In a separate deal, Williams purchased KKR’s 50% ownership interest in Rocky Mountain Midstream Holdings LLC (RMM). Williams now holds 100% ownership of RMM.

“The combination of the Cureton and RMM assets will deliver tangible operational synergies that include increased volumes on our existing processing facilities, as well as increased revenues on our downstream NGL transportation, fractionation and storage assets,” said Alan Armstrong, president and chief executive officer of Williams.

The deals were first announced in third-quarter 2023 earnings materials.

Proceeds of $355 million from Williams’ recent sale of its Bayou Ethane Pipeline system along with $533 million in net proceeds now received from the Energy Transfer legal judgment of $627 million (including legal fees owed to others) partially funded the transactions.

ARC Resources signs natural gas supply agreement with Cheniere

ARC Resources Ltd., Calgary, through its subsidiary ARC Resources US Corp. has agreed to a long-term natural gas supply agreement with Sabine Pass Liquefaction Stage V LLC, a subsidiary of Cheniere Energy Inc.

The agreement, the second long-term deal with Cheniere, further progresses commercialization of the Sabine Pass Stage 5 Expansion Project (SPL Expansion Project) and enables delivery of increased quantities of Canadian natural gas to Europe, said Jack Fusco, Cheniere president and chief executive officer.

Under the agreement, ARC will supply 140,000 MMbtu/d of natural gas for 15 years beginning with commercial operations of the first train (Train 7) of the SPL Expansion Project in Cameron Parish, La., anticipated by 2029.

The project is being developed with a production capacity of up to 20 million tonnes/year (tpy) of total LNG capacity. In May 2023, certain Cheniere Partners subsidiaries entered the pre-filing review process with respect to the project with the Federal Energy Regulatory Commission.

ARC will utilize its existing contracted pipeline capacity to the US Gulf Coast to supply the natural gas volumes to Cheniere, it said in a release Nov. 29. Under the agreement, ARC will receive an LNG price based on the Dutch Title Transfer Facility (TTF) price, after fixed deductions for liquefaction, shipping, and regasification fees.

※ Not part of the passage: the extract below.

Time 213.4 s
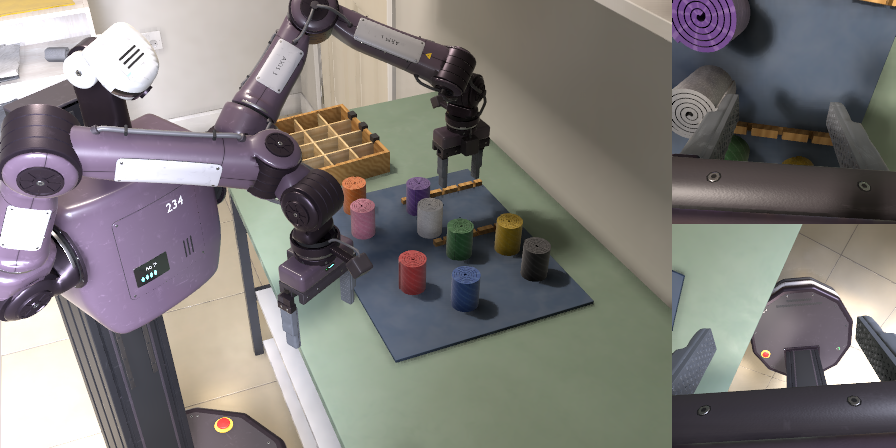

The agreement is subject to, among other things, a positive final investment decision on Train 7. LNG associated with this supply, about 0.85 million tpy, will be marketed by Cheniere Marketing International LLP.

ARC currently has an agreement to supply 140,000 MMbtu/d to Cheniere’s Corpus Christi Stage III expansion, and a non-binding memorandum of understanding to supply and liquefy 200 MMcfd of natural gas to Cedar LNG on Canada’s West Coast.

ARC’s first agreement with Cheniere, in 2022, provides exposure to LNG-pricing based on Platts Japan Korea Marker. With the supply to Cheniere’s SPL Expansion Project, ARC will supply about 20% of its current natural gas production to global markets with overseas pricing upon commencement of the contracts.